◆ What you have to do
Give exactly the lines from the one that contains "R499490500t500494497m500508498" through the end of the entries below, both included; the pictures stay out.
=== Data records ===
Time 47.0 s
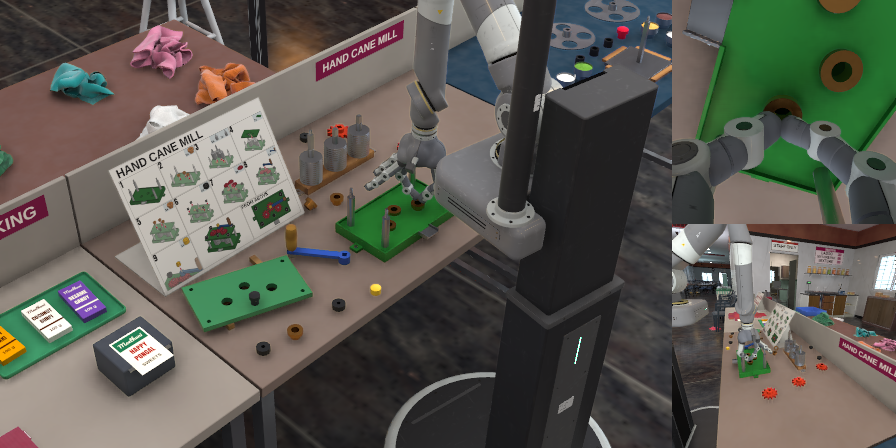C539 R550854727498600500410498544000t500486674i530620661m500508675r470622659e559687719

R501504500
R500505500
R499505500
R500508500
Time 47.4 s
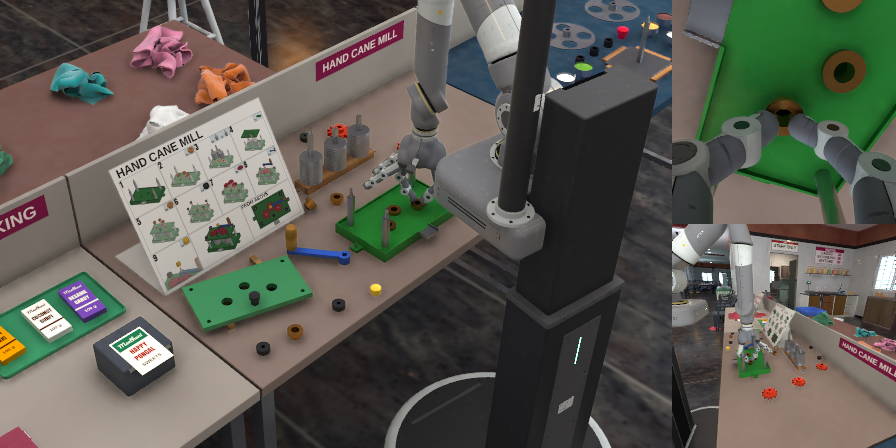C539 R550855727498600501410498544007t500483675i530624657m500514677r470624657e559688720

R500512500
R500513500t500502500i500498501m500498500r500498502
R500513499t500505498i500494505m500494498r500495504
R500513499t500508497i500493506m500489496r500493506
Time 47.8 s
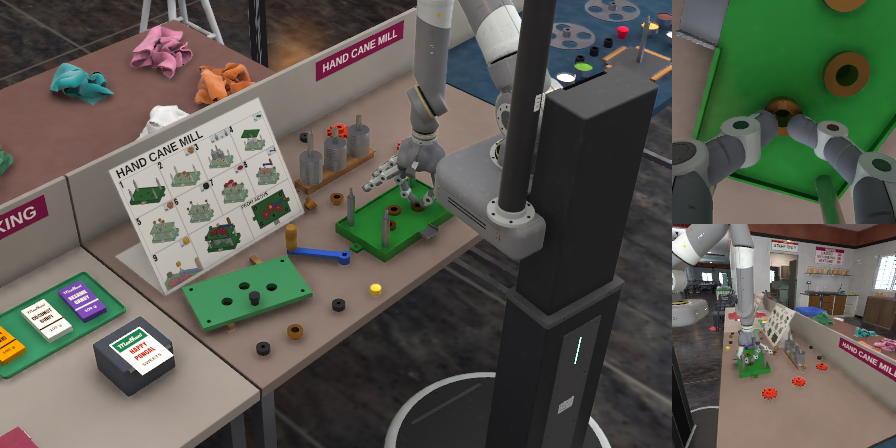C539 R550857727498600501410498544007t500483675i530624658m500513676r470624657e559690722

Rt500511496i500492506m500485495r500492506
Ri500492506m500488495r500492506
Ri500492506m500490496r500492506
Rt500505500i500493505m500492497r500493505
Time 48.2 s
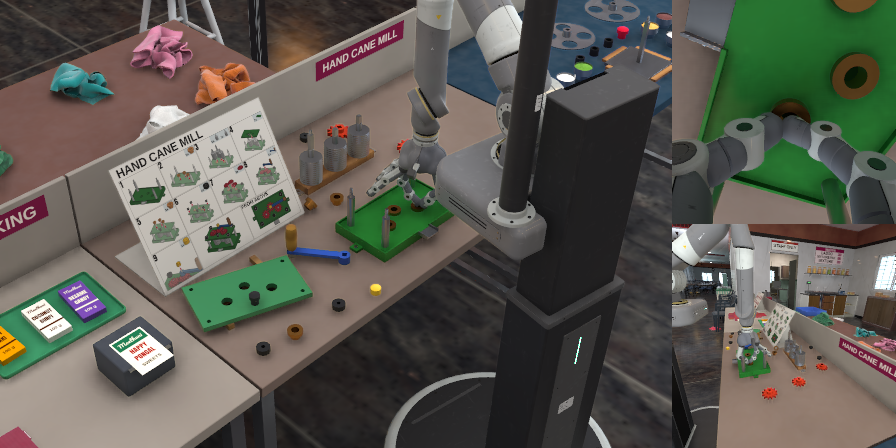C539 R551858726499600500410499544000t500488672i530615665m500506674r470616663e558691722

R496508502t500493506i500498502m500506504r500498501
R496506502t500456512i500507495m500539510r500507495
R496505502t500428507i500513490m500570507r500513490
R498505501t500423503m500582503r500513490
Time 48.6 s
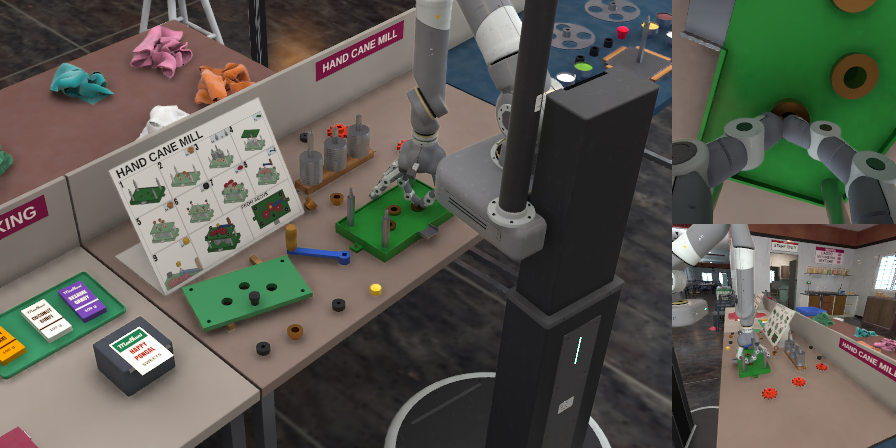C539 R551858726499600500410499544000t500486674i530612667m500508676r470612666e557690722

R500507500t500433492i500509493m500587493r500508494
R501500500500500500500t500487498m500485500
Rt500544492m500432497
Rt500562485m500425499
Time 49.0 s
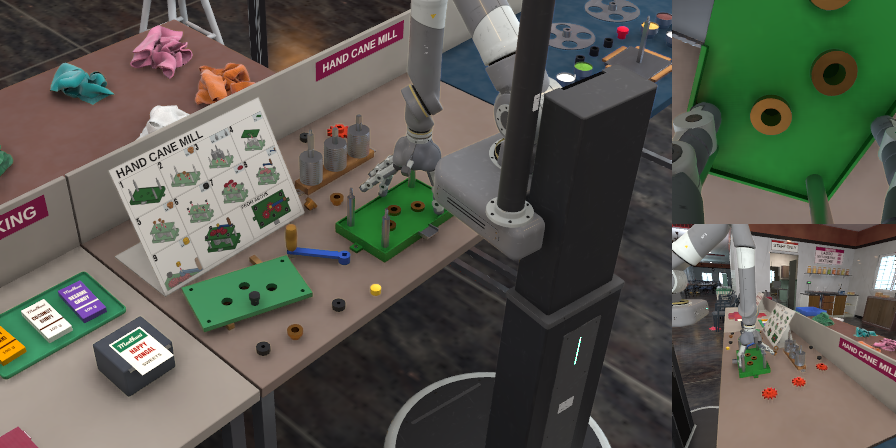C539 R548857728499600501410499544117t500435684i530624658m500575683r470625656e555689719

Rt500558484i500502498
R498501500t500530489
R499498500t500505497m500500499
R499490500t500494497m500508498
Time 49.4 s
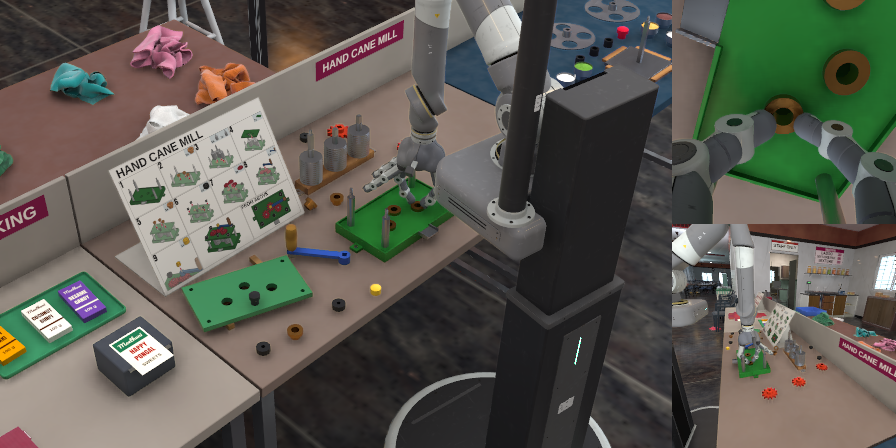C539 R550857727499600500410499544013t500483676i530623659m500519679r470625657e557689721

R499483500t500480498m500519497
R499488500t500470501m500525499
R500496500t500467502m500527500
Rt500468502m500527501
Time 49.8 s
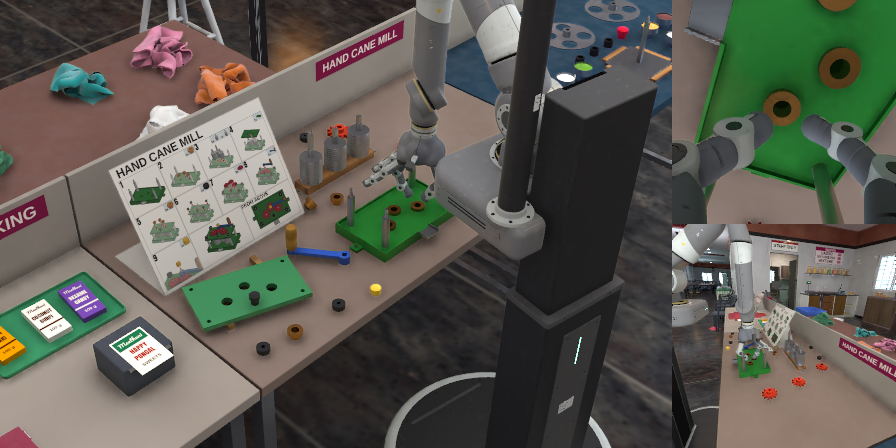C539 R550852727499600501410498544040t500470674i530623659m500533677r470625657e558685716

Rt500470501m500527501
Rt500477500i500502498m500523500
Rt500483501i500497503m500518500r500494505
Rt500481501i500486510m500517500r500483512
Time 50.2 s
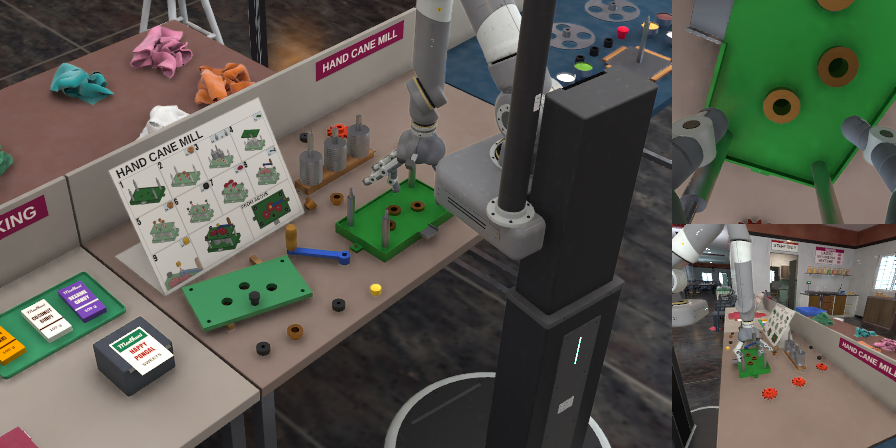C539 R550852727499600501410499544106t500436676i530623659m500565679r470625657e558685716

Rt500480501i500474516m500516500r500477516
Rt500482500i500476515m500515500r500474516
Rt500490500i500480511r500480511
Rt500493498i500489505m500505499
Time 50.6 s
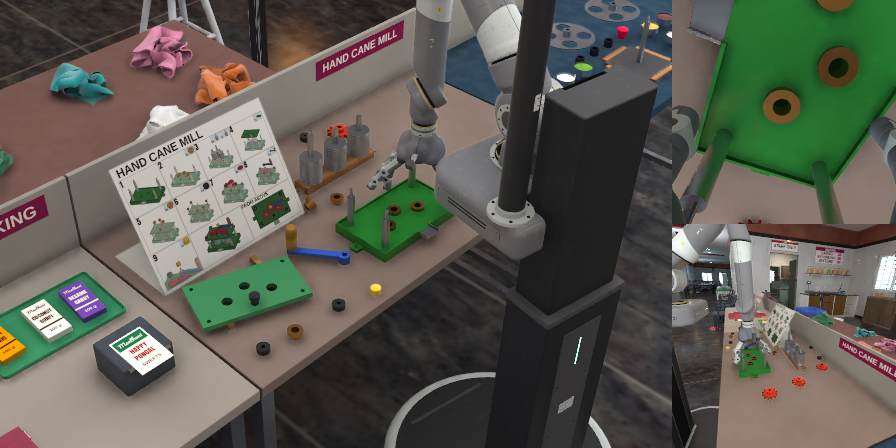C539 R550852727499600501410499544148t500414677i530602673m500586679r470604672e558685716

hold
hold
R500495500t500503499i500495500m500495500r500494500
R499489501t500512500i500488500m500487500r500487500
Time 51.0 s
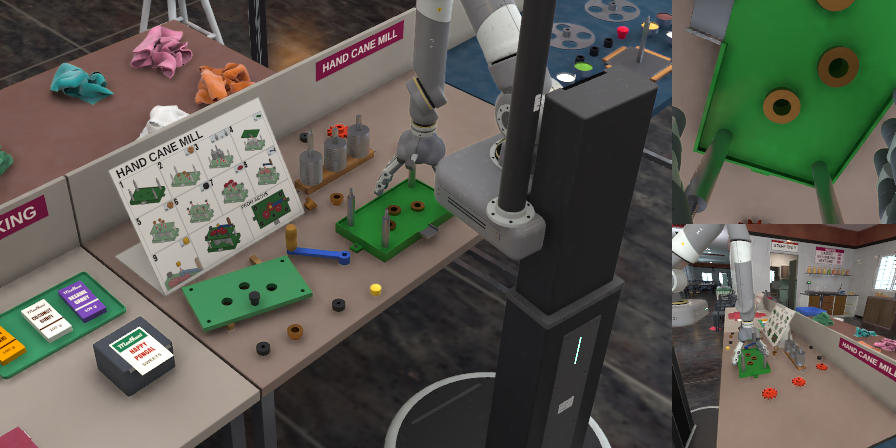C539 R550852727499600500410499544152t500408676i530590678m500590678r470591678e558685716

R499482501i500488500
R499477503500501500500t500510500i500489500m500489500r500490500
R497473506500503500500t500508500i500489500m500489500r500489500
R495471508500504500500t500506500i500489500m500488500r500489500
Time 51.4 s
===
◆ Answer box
R499490500t500494497m500508498
Time 49.4 s
C539 R550857727499600500410499544013t500483676i530623659m500519679r470625657e557689721

R499483500t500480498m500519497
R499488500t500470501m500525499
R500496500t500467502m500527500
Rt500468502m500527501
Time 49.8 s
C539 R550852727499600501410498544040t500470674i530623659m500533677r470625657e558685716

Rt500470501m500527501
Rt500477500i500502498m500523500
Rt500483501i500497503m500518500r500494505
Rt500481501i500486510m500517500r500483512
Time 50.2 s
C539 R550852727499600501410499544106t500436676i530623659m500565679r470625657e558685716

Rt500480501i500474516m500516500r500477516
Rt500482500i500476515m500515500r500474516
Rt500490500i500480511r500480511
Rt500493498i500489505m500505499
Time 50.6 s
C539 R550852727499600501410499544148t500414677i530602673m500586679r470604672e558685716

hold
hold
R500495500t500503499i500495500m500495500r500494500
R499489501t500512500i500488500m500487500r500487500
Time 51.0 s
C539 R550852727499600500410499544152t500408676i530590678m500590678r470591678e558685716

R499482501i500488500
R499477503500501500500t500510500i500489500m500489500r500490500
R497473506500503500500t500508500i500489500m500489500r500489500
R495471508500504500500t500506500i500489500m500488500r500489500
Time 51.4 s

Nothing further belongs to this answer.